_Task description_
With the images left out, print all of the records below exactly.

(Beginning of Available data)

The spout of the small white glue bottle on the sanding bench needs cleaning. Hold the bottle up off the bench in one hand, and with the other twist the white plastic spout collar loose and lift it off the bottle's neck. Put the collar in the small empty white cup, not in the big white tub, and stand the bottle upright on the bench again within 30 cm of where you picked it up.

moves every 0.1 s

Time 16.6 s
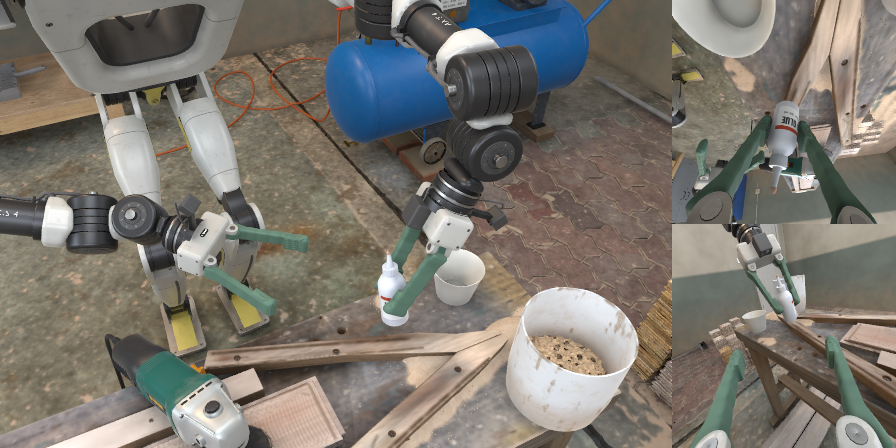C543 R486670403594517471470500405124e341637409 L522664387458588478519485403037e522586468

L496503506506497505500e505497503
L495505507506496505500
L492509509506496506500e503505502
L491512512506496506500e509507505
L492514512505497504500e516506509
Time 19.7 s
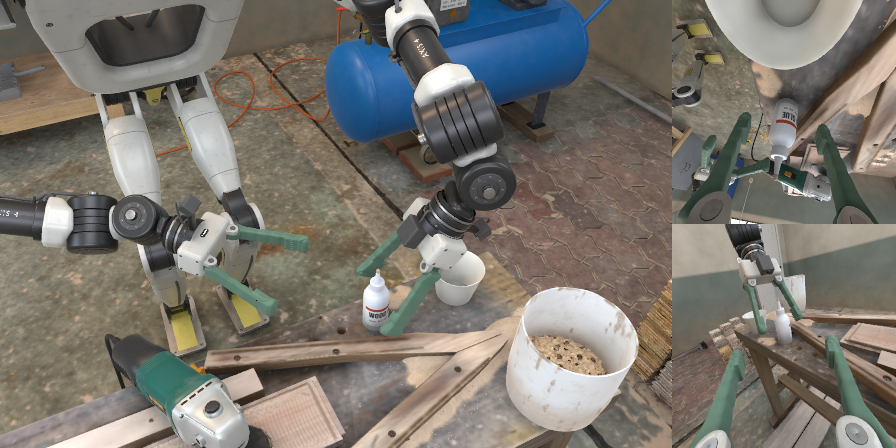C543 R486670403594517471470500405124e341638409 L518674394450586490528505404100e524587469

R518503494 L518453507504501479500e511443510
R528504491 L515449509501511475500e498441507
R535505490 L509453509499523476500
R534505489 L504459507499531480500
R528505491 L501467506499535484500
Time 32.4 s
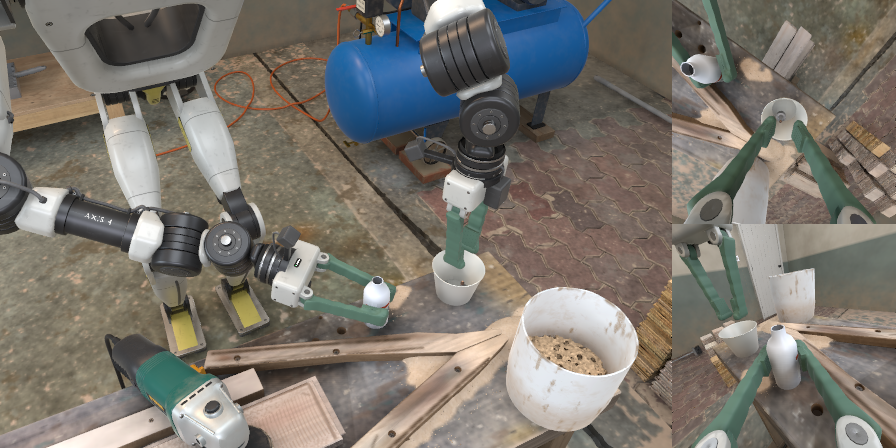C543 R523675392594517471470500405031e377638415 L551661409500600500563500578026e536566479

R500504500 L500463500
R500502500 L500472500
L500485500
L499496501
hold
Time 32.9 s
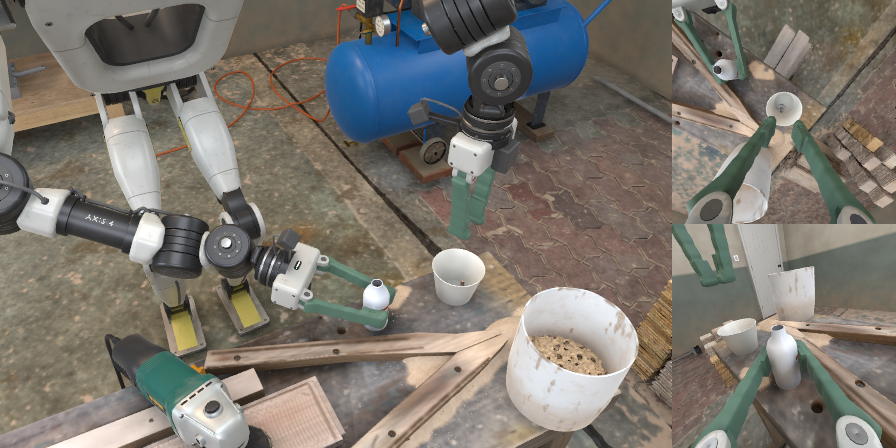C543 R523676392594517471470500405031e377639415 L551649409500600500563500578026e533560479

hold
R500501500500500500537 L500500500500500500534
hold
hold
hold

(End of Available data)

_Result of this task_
The spout of the small white glue bottle on the sanding bench needs cleaning. Hold the bottle up off the bench in one hand, and with the other twist the white plastic spout collar loose and lift it off the bottle's neck. Put the collar in the small empty white cup, not in the big white tub, and stand the bottle upright on the bench again within 30 cm of where you picked it up.

moves every 0.1 s

Time 16.6 s
C543 R486670403594517471470500405124e341637409 L522664387458588478519485403037e522586468

L496503506506497505500e505497503
L495505507506496505500
L492509509506496506500e503505502
L491512512506496506500e509507505
L492514512505497504500e516506509
Time 19.7 s
C543 R486670403594517471470500405124e341638409 L518674394450586490528505404100e524587469

R518503494 L518453507504501479500e511443510
R528504491 L515449509501511475500e498441507
R535505490 L509453509499523476500
R534505489 L504459507499531480500
R528505491 L501467506499535484500
Time 32.4 s
C543 R523675392594517471470500405031e377638415 L551661409500600500563500578026e536566479

R500504500 L500463500
R500502500 L500472500
L500485500
L499496501
hold
Time 32.9 s
C543 R523676392594517471470500405031e377639415 L551649409500600500563500578026e533560479

hold
R500501500500500500537 L500500500500500500534
hold
hold
hold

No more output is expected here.